Credentials TTL is the time in minutes after credentials will be rechecked. Default value is 5.
Proxy Message is the proxy authentication informational message for your proxy users. Default is Squid Proxy.
Auth Helpers (Total) is the total number of authentication helpers to run. It is recommended to set it equal to the approximate number of proxy users in the network. Default value is 20.
Auth Helpers (Idle) is the idle number of authentication helpers to run. It is recommended to make it equal to about half of the total number of users in the network. Default value is 10.
Auth Helpers (Startup) is the number of authentication helpers to run at startup. It is recommended to make it equal to about a quarter of the total number of users in the network. Default value is 5.
In order to enforce the authentication, you need to create a HTTP Access rule that includes the predefined ACL proxy_auth REQUIRED. It can be combined with other ACLs to create rulesets that fit your needs.

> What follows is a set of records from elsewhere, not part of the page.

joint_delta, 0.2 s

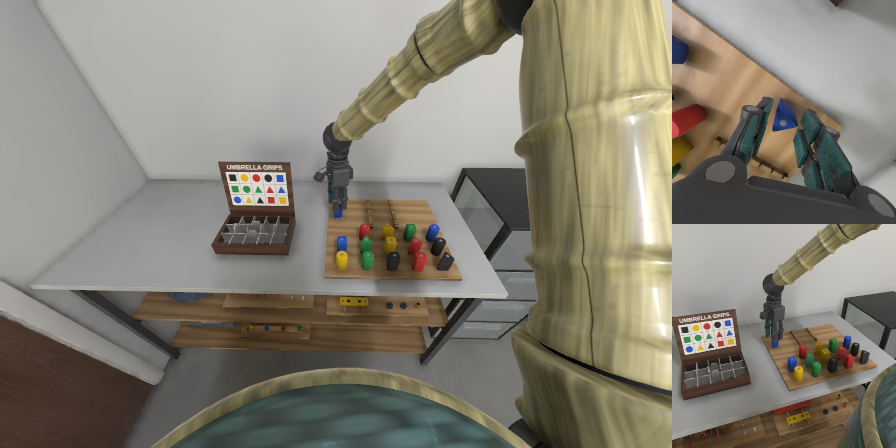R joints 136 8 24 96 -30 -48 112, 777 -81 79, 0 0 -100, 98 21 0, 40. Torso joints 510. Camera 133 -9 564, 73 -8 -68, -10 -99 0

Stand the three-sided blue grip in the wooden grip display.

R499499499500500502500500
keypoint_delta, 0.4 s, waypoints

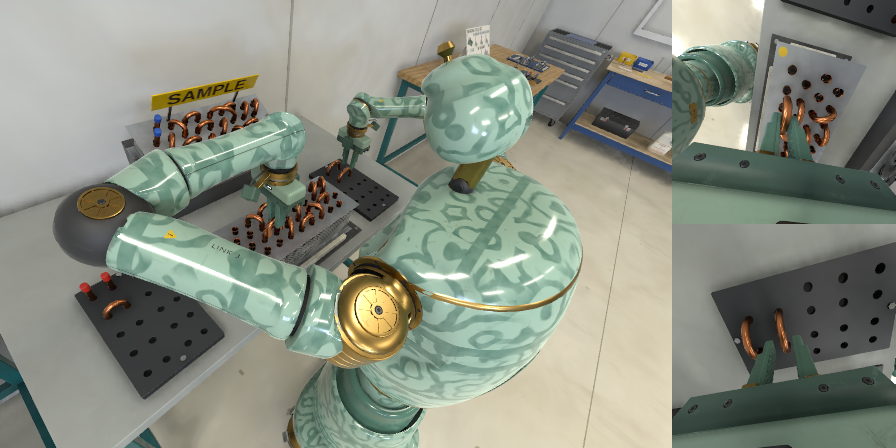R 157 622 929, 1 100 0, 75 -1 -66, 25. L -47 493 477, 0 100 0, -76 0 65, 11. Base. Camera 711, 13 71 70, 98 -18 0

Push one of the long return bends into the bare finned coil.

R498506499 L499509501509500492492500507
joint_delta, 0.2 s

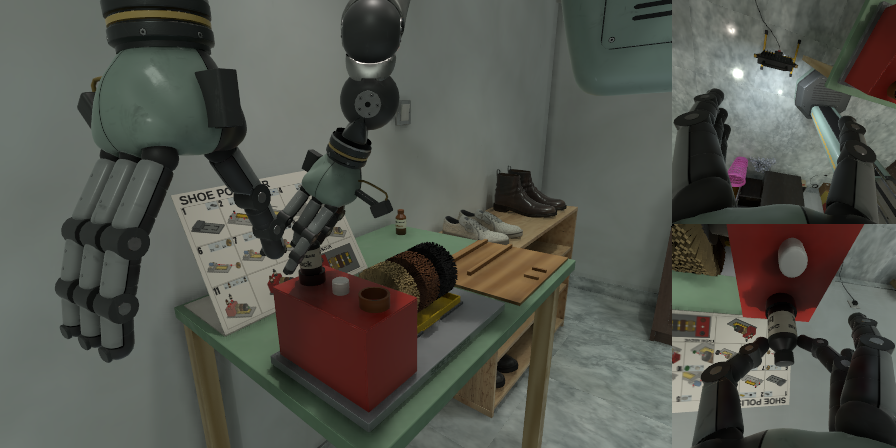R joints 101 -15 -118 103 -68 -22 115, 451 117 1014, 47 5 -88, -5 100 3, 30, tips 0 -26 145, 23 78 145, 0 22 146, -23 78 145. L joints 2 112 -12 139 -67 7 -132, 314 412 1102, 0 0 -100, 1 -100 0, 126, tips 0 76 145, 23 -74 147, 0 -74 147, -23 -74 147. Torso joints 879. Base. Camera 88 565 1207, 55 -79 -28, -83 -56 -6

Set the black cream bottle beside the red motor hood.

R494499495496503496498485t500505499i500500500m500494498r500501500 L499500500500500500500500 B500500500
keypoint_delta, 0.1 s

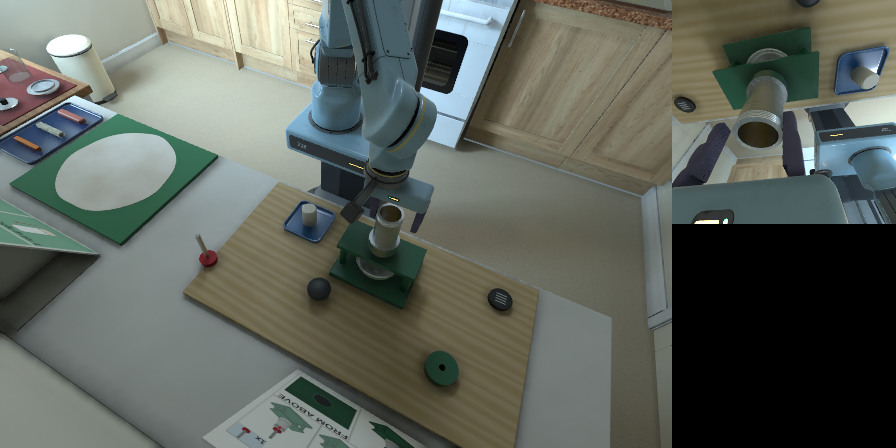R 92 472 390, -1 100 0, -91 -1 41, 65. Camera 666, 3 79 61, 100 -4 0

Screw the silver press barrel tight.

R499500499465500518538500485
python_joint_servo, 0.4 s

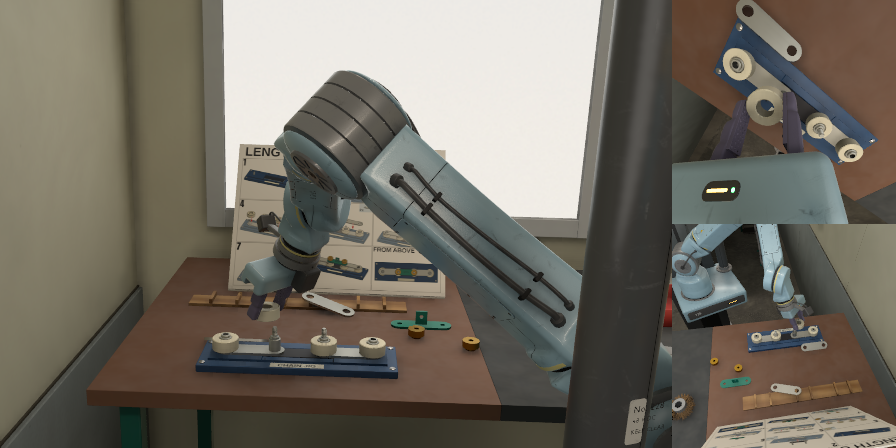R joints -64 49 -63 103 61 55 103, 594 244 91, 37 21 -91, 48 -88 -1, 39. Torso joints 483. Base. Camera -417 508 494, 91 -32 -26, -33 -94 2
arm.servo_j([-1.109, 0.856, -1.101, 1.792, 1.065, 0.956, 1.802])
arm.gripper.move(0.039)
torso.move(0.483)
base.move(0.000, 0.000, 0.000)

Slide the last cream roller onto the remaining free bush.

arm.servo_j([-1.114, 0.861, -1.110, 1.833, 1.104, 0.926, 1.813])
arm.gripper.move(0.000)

16.17.5. Example Proxy Configuration¶
Web Filter can be configured as a Proxy in your network. This means that traffic from inside your network can be analyzed before leaving towards the internet and web content entering your network can be cached. This is useful for blocking access to specific services that are unwanted but not necessarily malicious (which is a task for Intrusion Detection Intrusion Detection) and to save on bandwidth when browsing the internet with multiple clients in your local network.
A typical configuration is shown here. Go to Services → Web Filter and enable the package. Typically you’d want your local network (e.g. LAN) selected as the Interface.
Top configure your Web Filter as a transparent proxy that caches web traffic for your local network, enable HTTP and HTTPS as well as the Transparent Proxy option on both.
Be aware that the HTTPS transparent proxy can not look inside encrypted traffic. Only the certificate and hostname are visible to make decisions.
Proxy with anti-virus
Then Enable ClamAV Anti-Virus and choose an update interval. The anti virus can only inspect unencrypted traffic. For HTTPS transparent proxy no virus scan can be performed.
Enable Blocklist and choose an update interval to pull in the predefined blocklists.
To configure your blocklist settings go to Services → Web Filter → ACL. Here you can find an overview of all the blocklisting categories that are available. Go to Services → Web Filter → HTTP Access to create the filtering rules.
Click Add or Edit to create or edit the blocklist rule. Set Action to Deny, Logical Operator to OR and add all the blocklist categories that you want to block under ACL.